A 13th-century painting found hanging over the kitchen stove of an elderly French woman and later sold for €24m (£21m) at auction has been acquired by the Louvre after a ban on its exportation.
The Paris museum says the pre-Renaissance painting, now one of the oldest works in its collection, will be the centrepiece of an exhibition in 2025 after a four-year effort to keep it in France.
Christ Mocked was painted by the Florentine artist Cimabue around 1280. It is believed to be one of eight panels from a large diptych, five of which are still missing.
The painting was heading for the rubbish tip during a house clearance when the owner’s family called in an expert to see if there was anything of value in the property. Thinking the work could be worth up to €400,000, the expert sent it to an art specialist in Paris who declared it to be a genuine Cimabue.
In 2019, the Louvre hoped to acquire the painting when it came up for auction, with an estimated value of between €4m-€6m. The museum lost out when the hammer came down on a record €19.5m bid, a total sale price of €24m with fees.
France’s culture ministry promptly declared the work a “national treasure” and placed the painting under a temporary export ban, giving the Louvre 30 months to raise the necessary funds to buy it.
Cimabue was born in Florence and died in Pisa.
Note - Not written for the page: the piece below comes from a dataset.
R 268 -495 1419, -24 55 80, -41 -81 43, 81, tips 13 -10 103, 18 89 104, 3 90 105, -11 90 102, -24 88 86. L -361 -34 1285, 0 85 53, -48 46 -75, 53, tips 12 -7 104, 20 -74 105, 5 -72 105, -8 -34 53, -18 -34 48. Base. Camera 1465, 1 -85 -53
He is often credited with teaching the more famous Florentine artist Giotto, who greatly eclipsed him, but some art scholars dispute this link.
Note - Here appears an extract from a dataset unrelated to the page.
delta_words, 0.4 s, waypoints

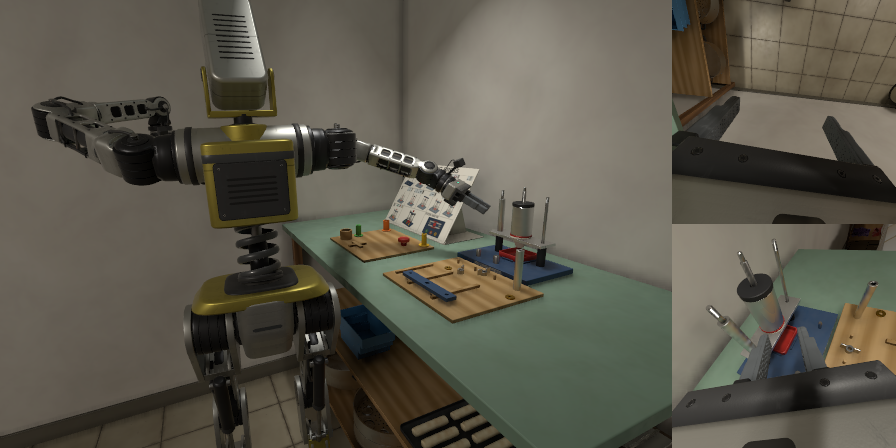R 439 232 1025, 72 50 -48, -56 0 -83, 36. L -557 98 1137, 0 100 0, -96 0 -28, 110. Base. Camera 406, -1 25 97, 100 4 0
Christ Mocked measures just over 25cm (10in) by 20cm and depicts the mocking of Jesus before his crucifixion. It is painted on a gold-leaf background on a poplar wood panel.
Only two other panels in the series have been found: The Flagellation of Christ is held by the Frick Collection in New York; and The Virgin and Child with Two Angels is at the National Gallery in London. The National Gallery describes the series as representing “a crucial moment in the history of art” when Italian painters moved towards more realistic depictions of their subjects.
Only about a dozen works attributed to Cimabue, who did not sign his paintings, are known to exist.
The Louvre already has a much larger Cimabue painting on display, the Maestà. Also completed around 1280, the work measures almost 4.3 metres high by more than 2.7 metres wide and is undergoing restoration. The museum says both Cimabues will be put on display in the first half of 2025.
Neither the culture ministry nor the Louvre has given details of how much it paid for Christ Mocked or how the money was raised to buy it except that it involved an “exceptional mobilisation” to encourage donations from patrons who were offered tax exemptions.
The original owner, who was in her 90s and had moved to a care home, was unable to enjoy the sudden windfall, having died two days after the auction.